383 F.3d 1112, 1120 (9th Cir. 2004); Rodriguez-Matamoros
v. INS, 86 F.3d 158, 160 (9th Cir. 1996). The First Circuit
has similarly held that the kidnapping, beating, and rape of a
father’s children, which were “specifically designed to send
a message” to the father on account of the father’s political
opinions, “were clearly part of the persecution of him.”
Precetaj v. Holder, 649 F.3d 72, 76 (1st Cir. 2011); see also
Flores v. Holder, 699 F.3d 998, 1003 (8th Cir. 2012); Jiang
v. Gonzales, 500 F.3d 137, 141 (2d Cir. 2007); Tamas-
Mercea v. Reno, 222 F.3d 417, 425 (7th Cir. 2000).

    Ms. Notoredjo’s case fits comfortably within this line of
precedent. Her account of what transpired at the hospital
makes clear that the doctors and nurses deliberately ignored
Monicha’s medical needs because her parents were Christian
and her mother was Chinese. The hospital staff’s delay in
administering medical care to Monicha was, at least in part,
directed against Ms. Notoredjo and her husband because of
her race and their religion. Indeed, the anti-Christian
motivation for the hospital staff’s actions can only be
understood as directed against Monicha’s parents, since a
three-month-old infant lacks the capacity to adopt a religious
faith of her own. It is fair to say that although the hospital
staff’s actions inflicted harm most immediately on Monicha,
those actions were “designed to send a message” to
Monicha’s parents, Precetaj, 649 F.3d at 76, and were
calculated to inflict suffering on them through their child.
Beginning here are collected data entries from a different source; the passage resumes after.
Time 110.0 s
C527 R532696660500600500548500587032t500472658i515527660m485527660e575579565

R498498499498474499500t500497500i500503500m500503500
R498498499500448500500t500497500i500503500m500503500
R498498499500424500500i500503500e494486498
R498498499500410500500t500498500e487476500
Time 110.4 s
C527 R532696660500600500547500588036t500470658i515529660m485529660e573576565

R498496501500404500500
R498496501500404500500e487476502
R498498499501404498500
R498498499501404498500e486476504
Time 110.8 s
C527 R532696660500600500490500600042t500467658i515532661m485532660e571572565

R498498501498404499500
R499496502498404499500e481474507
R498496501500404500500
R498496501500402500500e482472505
    Because the BIA treated Ms. Notoredjo as credible, there
is no basis to exclude from consideration her testimony that
the staff of a public hospital deliberately delayed
administering medical treatment to Monicha on account of
Ms. Notoredjo’s race and religion. This evidence is directly
relevant to whether Ms. Notoredjo suffered past persecution,
10                SUMOLANG V. HOLDER

and may also be relevant to whether she has shown an
individualized likelihood of future persecution. See Sael,
386 F.3d at 927. We remand for the BIA to reconsider Ms.
Notoredjo’s request for withholding of removal giving full
weight to the evidence concerning Monicha’s death.
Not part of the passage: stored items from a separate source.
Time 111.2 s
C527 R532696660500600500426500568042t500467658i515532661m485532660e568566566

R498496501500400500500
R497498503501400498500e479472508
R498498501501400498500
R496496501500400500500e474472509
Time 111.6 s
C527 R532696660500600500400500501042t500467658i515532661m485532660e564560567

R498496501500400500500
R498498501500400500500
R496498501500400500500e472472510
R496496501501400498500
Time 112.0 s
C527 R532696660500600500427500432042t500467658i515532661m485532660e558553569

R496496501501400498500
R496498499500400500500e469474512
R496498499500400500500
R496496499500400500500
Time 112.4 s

                            IV

   Finally, we uphold the BIA’s determination that Ms.
Notoredjo is not entitled to protection under the Convention
Against Torture, as that determination is supported by
substantial evidence.      The events described in Ms.
Notoredjo’s declaration and testimony do not establish that
she is more likely than not to be tortured if she returns to
Indonesia. See 8 C.F.R. § 208.16(c)(2); Nuru v. Gonzales,
404 F.3d 1207, 1216, 1221 (9th Cir. 2005).

  PETITION FOR REVIEW GRANTED in part,
DENIED in part, DISMISSED in part, and REMANDED.

     Costs awarded to the petitioners.